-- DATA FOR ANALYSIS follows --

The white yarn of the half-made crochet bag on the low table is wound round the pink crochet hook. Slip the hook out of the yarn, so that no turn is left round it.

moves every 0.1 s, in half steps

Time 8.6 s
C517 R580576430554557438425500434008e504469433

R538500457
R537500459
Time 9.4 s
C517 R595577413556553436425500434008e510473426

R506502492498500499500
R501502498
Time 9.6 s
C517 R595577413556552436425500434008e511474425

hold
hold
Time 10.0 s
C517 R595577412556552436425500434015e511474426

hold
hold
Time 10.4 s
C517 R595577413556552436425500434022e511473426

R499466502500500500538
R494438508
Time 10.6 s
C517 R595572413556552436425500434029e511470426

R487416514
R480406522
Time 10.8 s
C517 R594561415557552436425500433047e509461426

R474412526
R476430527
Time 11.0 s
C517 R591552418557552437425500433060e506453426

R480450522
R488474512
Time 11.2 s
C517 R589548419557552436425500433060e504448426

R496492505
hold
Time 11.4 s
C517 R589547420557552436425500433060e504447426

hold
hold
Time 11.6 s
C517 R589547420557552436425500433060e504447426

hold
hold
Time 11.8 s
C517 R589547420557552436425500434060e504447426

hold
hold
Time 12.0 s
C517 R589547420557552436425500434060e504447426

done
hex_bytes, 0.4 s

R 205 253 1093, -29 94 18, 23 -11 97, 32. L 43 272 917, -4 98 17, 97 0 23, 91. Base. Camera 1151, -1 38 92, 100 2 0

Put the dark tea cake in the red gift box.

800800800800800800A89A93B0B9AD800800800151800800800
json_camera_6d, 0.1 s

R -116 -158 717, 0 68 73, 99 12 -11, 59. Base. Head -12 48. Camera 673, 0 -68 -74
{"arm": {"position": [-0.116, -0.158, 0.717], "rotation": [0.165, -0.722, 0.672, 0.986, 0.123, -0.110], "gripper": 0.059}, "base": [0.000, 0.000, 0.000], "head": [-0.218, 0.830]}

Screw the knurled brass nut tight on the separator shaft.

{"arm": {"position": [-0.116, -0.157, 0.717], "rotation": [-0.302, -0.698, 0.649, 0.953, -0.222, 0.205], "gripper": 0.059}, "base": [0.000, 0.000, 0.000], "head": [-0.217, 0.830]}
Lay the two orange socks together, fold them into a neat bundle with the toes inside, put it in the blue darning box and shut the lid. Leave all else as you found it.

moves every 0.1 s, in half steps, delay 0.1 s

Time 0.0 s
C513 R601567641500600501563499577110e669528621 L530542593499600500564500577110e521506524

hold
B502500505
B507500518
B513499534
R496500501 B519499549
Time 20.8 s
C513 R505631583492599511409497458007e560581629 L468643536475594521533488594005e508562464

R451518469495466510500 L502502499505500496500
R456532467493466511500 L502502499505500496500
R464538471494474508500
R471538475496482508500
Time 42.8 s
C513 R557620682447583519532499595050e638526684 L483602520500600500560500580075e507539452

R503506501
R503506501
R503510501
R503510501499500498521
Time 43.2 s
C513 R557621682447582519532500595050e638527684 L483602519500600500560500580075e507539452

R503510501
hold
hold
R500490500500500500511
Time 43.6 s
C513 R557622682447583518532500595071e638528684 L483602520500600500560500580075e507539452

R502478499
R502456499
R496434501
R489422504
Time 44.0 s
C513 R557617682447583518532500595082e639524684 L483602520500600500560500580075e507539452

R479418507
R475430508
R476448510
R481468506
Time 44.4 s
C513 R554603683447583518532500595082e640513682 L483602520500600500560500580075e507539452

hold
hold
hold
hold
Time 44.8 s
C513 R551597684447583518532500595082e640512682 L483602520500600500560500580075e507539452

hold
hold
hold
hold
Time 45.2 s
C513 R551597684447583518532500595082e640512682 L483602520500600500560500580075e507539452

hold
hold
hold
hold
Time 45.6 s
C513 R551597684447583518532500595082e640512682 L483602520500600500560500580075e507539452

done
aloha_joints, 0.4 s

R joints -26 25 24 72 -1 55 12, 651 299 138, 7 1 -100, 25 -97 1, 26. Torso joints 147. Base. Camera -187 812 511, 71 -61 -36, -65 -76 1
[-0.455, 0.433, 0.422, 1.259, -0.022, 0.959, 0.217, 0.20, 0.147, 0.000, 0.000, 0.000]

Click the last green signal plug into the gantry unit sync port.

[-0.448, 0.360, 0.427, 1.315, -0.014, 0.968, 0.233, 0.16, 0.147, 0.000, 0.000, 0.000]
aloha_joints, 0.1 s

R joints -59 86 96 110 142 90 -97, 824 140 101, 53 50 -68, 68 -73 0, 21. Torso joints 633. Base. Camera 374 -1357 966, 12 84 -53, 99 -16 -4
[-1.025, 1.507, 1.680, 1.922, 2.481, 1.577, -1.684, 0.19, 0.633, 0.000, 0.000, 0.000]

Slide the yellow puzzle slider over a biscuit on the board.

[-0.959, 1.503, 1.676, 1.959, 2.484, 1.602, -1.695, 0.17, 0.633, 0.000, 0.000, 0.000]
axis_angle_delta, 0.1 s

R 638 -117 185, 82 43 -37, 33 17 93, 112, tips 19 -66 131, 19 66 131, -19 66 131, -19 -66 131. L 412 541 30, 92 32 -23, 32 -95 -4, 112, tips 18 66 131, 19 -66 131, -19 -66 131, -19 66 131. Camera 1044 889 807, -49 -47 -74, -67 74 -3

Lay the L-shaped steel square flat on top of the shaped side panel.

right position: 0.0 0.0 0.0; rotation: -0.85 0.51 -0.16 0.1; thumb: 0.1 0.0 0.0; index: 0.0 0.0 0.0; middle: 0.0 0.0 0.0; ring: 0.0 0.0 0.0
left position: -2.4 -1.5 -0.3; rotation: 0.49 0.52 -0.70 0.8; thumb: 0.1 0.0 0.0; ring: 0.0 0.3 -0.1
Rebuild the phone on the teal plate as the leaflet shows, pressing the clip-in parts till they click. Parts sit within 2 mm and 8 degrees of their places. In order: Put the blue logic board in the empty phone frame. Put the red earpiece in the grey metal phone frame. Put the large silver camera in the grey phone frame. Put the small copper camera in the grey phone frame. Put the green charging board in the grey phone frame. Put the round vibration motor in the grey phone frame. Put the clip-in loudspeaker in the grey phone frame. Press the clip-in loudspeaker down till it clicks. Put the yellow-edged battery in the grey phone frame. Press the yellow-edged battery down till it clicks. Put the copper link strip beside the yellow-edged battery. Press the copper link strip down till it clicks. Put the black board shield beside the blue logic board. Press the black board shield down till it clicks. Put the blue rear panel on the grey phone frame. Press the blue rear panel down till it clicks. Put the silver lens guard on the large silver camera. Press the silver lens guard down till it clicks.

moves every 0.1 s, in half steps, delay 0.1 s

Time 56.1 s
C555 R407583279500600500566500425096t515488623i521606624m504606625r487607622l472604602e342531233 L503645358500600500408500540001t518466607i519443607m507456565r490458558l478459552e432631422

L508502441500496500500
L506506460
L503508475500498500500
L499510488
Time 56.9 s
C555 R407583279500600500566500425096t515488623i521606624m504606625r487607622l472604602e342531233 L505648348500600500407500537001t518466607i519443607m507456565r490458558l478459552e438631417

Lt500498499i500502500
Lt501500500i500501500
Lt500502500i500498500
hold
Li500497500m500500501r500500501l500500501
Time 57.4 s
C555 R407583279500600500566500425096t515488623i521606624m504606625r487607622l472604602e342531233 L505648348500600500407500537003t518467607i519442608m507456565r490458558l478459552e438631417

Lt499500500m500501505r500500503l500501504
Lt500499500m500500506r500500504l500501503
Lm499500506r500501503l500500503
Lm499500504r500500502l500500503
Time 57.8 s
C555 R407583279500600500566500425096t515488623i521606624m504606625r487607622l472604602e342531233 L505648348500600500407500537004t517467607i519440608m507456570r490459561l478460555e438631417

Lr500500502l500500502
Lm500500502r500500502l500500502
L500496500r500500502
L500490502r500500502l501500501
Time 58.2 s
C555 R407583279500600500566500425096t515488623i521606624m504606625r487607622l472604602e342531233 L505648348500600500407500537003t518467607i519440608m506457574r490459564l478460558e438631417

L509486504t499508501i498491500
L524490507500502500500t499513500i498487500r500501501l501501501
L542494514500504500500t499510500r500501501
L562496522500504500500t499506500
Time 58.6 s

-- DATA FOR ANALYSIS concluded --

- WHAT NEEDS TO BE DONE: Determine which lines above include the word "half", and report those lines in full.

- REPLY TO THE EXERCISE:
The white yarn of the half-made crochet bag on the low table is wound round the pink crochet hook. Slip the hook out of the yarn, so that no turn is left round it.
moves every 0.1 s, in half steps
moves every 0.1 s, in half steps, delay 0.1 s
moves every 0.1 s, in half steps, delay 0.1 s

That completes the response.